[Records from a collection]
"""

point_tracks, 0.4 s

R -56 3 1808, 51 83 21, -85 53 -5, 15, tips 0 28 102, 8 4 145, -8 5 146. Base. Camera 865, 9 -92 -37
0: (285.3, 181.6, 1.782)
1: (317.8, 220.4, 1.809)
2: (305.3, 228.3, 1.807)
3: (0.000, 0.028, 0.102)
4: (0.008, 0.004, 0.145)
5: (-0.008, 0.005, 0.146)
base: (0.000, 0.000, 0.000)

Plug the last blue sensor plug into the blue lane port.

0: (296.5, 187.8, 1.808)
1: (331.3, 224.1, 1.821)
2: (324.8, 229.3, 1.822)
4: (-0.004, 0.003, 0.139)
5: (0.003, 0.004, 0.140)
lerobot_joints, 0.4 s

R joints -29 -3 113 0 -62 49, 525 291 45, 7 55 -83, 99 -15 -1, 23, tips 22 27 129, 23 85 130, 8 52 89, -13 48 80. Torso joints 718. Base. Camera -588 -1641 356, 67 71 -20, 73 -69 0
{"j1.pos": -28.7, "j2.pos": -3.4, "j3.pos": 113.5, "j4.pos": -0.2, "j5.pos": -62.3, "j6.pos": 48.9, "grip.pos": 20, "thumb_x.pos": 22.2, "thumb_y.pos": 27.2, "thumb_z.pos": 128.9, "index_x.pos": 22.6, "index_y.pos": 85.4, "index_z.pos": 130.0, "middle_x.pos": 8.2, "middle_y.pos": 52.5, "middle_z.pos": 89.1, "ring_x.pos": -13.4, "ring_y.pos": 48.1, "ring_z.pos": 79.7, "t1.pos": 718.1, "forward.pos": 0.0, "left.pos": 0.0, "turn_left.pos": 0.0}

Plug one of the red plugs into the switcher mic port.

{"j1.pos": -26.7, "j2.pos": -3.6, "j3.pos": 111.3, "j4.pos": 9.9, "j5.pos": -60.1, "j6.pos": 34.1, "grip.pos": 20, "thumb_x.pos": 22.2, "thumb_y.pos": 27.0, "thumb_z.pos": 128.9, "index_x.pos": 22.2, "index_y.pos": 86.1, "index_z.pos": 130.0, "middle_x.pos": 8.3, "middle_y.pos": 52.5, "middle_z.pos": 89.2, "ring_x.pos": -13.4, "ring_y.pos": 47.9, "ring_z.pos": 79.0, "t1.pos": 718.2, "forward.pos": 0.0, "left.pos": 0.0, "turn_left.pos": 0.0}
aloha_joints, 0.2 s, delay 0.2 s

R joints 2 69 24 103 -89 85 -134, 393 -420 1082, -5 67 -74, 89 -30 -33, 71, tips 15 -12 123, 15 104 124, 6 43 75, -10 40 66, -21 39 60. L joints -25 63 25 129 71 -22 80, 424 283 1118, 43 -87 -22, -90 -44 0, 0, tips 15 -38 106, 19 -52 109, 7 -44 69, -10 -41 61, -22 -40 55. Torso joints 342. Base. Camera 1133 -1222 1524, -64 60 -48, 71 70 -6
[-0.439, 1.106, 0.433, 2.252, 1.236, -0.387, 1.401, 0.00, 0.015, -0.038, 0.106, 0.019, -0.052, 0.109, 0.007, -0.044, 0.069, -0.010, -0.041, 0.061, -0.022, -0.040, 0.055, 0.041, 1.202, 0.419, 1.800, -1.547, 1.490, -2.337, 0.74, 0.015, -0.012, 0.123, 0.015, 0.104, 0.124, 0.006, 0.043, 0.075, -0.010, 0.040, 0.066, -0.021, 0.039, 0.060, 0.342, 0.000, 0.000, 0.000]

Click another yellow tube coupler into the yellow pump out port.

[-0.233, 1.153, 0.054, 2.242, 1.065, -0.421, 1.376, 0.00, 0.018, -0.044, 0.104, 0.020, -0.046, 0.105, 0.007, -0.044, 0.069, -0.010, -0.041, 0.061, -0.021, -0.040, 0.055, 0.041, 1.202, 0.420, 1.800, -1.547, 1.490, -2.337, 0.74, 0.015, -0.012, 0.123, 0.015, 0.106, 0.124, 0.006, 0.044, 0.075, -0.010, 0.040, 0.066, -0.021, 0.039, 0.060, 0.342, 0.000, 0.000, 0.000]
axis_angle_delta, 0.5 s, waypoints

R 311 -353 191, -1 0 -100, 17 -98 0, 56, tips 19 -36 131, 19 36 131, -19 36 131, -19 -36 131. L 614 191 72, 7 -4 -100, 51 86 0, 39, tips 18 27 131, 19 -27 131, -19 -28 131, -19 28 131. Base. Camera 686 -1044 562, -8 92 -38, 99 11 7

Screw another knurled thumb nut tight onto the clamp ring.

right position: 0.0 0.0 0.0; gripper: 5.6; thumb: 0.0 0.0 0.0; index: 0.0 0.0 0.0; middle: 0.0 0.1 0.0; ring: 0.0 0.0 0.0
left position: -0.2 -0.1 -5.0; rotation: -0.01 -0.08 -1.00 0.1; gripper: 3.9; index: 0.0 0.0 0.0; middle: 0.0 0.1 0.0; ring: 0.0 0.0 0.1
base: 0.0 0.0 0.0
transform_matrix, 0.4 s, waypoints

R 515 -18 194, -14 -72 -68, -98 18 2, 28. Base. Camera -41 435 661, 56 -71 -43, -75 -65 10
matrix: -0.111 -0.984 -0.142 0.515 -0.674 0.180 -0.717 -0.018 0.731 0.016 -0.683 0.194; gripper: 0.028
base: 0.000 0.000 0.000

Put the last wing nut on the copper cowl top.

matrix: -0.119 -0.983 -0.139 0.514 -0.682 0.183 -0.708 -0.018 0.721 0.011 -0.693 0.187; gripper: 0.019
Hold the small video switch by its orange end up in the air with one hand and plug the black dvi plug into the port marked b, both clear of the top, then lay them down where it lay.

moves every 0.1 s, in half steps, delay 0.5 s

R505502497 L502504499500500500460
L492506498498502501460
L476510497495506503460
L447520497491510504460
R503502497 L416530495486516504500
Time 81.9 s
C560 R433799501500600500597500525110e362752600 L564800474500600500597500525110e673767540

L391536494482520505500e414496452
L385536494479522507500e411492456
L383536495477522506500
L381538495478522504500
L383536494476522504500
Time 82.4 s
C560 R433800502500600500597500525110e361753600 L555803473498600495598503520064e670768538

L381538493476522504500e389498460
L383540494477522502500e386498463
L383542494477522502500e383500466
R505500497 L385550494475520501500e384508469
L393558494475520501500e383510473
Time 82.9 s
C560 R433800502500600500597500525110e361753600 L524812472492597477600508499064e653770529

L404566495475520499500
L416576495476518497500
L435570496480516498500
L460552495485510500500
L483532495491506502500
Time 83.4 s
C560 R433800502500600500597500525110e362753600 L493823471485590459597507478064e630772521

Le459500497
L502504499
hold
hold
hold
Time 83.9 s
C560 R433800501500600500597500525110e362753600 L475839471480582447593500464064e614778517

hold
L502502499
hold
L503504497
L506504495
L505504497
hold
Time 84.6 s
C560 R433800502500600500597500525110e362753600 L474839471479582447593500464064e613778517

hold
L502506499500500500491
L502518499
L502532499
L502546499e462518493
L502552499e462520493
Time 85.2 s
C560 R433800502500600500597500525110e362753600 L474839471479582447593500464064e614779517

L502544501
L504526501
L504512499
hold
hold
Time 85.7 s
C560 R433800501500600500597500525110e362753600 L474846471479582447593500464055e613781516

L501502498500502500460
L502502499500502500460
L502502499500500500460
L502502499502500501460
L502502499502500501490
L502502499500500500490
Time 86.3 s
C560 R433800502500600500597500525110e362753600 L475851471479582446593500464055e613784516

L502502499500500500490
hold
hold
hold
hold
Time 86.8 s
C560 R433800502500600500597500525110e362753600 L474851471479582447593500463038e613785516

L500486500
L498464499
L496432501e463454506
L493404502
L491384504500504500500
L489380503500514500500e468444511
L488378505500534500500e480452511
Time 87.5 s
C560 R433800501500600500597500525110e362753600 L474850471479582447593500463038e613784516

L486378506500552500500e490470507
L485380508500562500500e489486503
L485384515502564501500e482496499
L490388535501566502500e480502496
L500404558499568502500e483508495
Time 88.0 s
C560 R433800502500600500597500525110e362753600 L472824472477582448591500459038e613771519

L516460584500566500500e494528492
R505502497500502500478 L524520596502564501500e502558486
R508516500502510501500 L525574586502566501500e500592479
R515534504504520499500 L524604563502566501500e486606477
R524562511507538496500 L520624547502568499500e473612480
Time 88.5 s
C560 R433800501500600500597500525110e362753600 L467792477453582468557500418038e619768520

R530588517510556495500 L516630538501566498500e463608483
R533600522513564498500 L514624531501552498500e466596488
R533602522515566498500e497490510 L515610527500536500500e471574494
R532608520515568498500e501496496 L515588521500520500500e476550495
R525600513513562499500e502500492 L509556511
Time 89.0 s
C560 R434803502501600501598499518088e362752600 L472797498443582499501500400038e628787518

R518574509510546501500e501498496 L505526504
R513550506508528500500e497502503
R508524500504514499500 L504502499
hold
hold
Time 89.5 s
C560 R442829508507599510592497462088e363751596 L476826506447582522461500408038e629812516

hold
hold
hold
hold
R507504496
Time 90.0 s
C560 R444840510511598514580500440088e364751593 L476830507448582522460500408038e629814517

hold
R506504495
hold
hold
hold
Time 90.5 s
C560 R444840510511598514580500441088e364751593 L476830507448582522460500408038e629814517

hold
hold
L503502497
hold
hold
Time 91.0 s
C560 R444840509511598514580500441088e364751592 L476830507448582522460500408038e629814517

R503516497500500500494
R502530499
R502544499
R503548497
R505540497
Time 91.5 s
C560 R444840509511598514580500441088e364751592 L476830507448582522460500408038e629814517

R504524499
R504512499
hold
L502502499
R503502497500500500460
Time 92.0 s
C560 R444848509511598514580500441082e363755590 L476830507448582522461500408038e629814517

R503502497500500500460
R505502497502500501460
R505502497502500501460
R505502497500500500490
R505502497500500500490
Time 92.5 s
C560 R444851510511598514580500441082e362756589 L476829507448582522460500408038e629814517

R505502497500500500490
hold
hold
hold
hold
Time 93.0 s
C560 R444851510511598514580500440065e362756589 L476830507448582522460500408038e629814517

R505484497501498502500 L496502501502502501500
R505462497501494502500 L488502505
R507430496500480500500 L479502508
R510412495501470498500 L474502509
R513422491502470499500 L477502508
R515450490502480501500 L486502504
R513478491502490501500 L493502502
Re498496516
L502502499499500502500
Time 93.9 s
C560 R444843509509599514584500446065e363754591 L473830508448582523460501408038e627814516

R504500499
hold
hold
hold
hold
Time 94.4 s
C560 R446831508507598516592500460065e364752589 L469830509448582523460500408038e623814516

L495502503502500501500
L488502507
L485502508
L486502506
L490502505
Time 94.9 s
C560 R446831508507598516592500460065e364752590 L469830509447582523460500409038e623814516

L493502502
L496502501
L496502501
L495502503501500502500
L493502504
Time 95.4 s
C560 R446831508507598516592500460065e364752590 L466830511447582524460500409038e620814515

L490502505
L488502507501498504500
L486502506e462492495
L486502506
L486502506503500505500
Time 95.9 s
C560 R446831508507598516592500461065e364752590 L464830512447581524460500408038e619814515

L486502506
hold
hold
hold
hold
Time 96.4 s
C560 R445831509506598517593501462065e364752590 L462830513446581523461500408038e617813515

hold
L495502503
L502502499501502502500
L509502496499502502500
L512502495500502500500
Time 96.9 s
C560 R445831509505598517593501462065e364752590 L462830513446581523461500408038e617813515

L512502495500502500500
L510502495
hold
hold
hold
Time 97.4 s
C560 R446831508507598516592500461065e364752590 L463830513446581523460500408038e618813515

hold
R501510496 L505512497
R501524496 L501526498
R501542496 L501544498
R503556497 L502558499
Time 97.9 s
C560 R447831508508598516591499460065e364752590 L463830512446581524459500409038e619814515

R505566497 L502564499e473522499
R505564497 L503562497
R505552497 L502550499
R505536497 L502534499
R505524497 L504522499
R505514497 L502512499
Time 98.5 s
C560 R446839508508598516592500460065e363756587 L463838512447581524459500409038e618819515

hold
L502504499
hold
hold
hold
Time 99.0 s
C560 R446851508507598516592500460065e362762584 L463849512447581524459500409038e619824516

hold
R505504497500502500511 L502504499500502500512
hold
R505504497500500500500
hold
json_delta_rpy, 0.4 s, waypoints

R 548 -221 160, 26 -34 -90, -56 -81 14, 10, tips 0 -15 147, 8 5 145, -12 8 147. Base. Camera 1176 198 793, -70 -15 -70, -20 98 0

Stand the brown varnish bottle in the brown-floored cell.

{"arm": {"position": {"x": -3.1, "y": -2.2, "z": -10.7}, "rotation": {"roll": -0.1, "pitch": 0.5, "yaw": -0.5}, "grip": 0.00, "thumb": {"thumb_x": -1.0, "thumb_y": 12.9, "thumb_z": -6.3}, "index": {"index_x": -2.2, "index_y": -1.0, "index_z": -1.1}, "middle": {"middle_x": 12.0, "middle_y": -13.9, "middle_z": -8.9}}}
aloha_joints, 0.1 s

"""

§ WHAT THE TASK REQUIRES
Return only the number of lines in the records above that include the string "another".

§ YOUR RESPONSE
2